Sinhá maróca vai para trás do painel
(Off)-Mulher grita-Valha me Deus, eu vou morrer!...
Sinhá maróca( Dos Anjos) - Vai não, Fia de Deus o bichinho tá entalado, mas
deixa que desentalo este cabra e é já.
Começa o desespero e falatório
Das Dores- Alguém dá uma vela pra rezar pra nossa senhora do bom parto
Dos Anjos - Chama a Dona Benditinha benzedeira pra ajudar.
Das Graças- Não carece não, demora muito, mas vamos rezar que é melhor.

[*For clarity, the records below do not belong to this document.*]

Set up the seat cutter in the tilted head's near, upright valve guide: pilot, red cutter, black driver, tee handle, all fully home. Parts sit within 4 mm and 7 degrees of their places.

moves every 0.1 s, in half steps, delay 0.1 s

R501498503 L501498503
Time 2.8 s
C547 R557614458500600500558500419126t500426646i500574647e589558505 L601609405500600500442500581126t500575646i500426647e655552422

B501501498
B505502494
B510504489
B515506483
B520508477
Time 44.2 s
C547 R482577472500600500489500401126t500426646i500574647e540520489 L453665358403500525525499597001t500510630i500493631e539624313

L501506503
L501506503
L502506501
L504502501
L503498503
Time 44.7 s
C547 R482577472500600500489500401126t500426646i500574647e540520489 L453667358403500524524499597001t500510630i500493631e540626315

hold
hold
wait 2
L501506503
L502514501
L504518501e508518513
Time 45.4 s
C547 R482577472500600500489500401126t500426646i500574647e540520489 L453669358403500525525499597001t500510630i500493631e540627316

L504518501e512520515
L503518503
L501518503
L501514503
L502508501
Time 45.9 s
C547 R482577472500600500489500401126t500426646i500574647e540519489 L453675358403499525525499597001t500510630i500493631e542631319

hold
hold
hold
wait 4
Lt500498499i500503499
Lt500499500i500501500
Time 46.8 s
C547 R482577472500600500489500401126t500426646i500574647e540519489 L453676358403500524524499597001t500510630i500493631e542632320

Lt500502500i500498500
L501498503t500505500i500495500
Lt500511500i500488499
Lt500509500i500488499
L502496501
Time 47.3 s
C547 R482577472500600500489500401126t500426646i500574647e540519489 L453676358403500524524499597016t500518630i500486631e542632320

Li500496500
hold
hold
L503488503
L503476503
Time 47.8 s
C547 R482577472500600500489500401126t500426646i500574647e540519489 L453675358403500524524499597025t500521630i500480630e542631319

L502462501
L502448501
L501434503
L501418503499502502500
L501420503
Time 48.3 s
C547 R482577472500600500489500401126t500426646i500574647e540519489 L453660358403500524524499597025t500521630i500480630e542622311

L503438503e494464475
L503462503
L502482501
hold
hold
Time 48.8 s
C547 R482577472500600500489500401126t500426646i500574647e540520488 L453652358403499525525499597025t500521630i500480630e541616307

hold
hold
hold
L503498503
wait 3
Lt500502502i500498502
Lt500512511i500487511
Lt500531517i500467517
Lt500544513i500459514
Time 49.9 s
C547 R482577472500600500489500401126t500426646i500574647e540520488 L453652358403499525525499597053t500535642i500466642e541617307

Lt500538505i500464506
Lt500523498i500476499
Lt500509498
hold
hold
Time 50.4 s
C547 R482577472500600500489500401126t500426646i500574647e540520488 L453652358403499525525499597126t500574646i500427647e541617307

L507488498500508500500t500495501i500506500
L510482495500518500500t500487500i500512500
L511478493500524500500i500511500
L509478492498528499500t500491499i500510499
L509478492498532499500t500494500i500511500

Sinhá Maróca (Dos Anjos)- Vamos lá gente, quem tiver alguma coisa aí
amarrada no corpo pode soltar que senão dá azar e
amarra o parto e o bichinho não nasce.
E as mulheres desamarram seus lenços e laços.
(Off)- Padim Ciço me ajuda...
Sinhá Maróca (Dos Anjos)- Valha-me santinho, pois o bichinho tinhoso não
quer nascer de jeito nenhum...
(Off) Choro de criança...
Sinhá Maróca (Dos Anjos) - Nasceu!... Nasceu...Menina muié! Cabrita da
moléstia já nasceu tentando homicídio, quase
mata a mãe.- Eita! Pobre criança coloca nome de
flor que é pra ver se desenfeia.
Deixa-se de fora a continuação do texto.